The 14 item sets comprising the fTORT were constructed to promote good content and face validity for object recognition, with minimal reliance on language (via use of poster). For stroke and clinician stakeholders, the face validity of the fTORT as a test of the ability to recognize common objects through the sense of touch is argued on the basis that everyday objects are used as test items, that these objects are readily sourced and commonly used, and that real 3D common objects should be used as humans are accurate and efficient in recognizing such objects (Klatzky et al., 1985). The content validity of the test items as representing everyday objects that have key somatosensory features is defended on the basis that all items have been systematically selected from a larger pool of the population of everyday objects (n = 100) that have been categorized in relation to the key somatosensory features aligned with haptic exploration of them, as established in the extensive, empirical work of Lederman and Klatzky (1987, 1990, 1993). The test includes item sets that sample each of the known seven somatosensory attributes (Lederman and Klatzky, 1987, 1990, 1993), supporting the content validity of the fTORT as representing all aspects of the construct of haptic object recognition. Further, the test procedure aligns with recognition of those distinctive somatosensory features, i.e., through object pair response choices. Use of visual representation of object features in the response poster, together with opportunity for visual calibration of actual objects above the poster, is defended based on the alignment of visual and tactile object features (Lacey and Sathian, 2014). Finally, the test is designed to minimize impact of confounds such as memory and language.
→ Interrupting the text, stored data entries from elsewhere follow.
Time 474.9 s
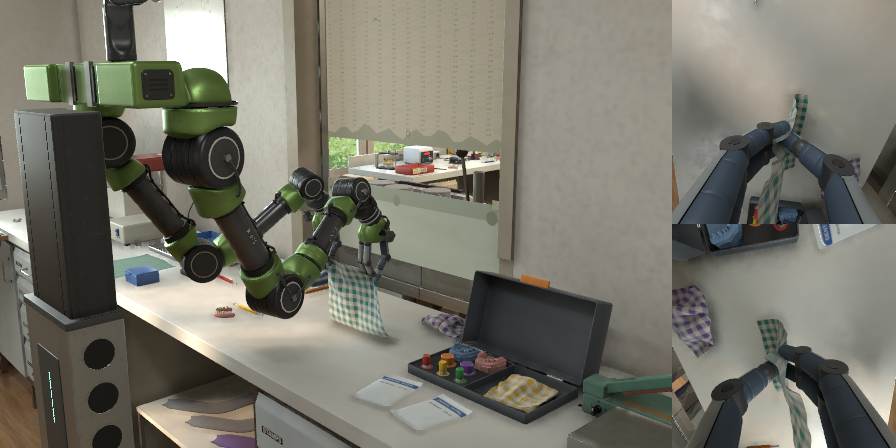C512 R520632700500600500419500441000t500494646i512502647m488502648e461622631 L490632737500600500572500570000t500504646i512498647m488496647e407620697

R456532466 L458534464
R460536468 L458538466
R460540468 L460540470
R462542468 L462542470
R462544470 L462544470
The Nature of Haptic Object Recognition Errors
Participants were most often observed to correctly identify the object or not. This pattern was obtained on all item sets with a possible mild deviation only for item 9 where there was some lack of clarity about the upper mode (i.e., exact match and one-attribute sensory error scores were of similar frequency) (Figure 3). The dominance of correct response or complete failure over presence of somatosensory attribute errors was strongest in participants with lower total scores, e.g., 29 or less (62% of cases). Only cases with relatively good total scores (30 or better) showed errors mostly in one or two somatosensory attributes, while correctly identifying the object type.
The work by Lederman and Klatzky (1987, 1990, 2009) identified the somatosensory attributes, and corresponding exploratory procedures, that permit most optimal recognition of common 3D objects by persons without neurological impairment. This information was used both in the selection of a representative range of common objects that are recognized most optimally according to the seven somatosensory attributes, as well as to test the ability to correctly discriminate the amount of the distinctive sensory attribute of similar objects within an object set (i.e., via object pair). It was expected that this higher level of discrimination, in addition to the recognition of object function, would be observed in participants with relatively mild overall impairment. This hypothesis is consistent with the observation that the errors in individuals with mild total score reductions (i.e., scores of 30–39) were predominantly due to somatosensory attribute errors rather than complete failure to recognize the type of object. It suggests that those with relatively few errors may be able to recognize the object function category but miss accurate discrimination of the distinctive somatosensory features of the object or may not be able to distinguish those attributes from other sensory attribute(s) in related objects. The fifth percentile criterion of abnormality in older healthy individuals is 37 out of possible score of 42 (Carey et al., 2006), i.e., within the range where errors are predominantly due to inaccuracy of sensory attribute recognition.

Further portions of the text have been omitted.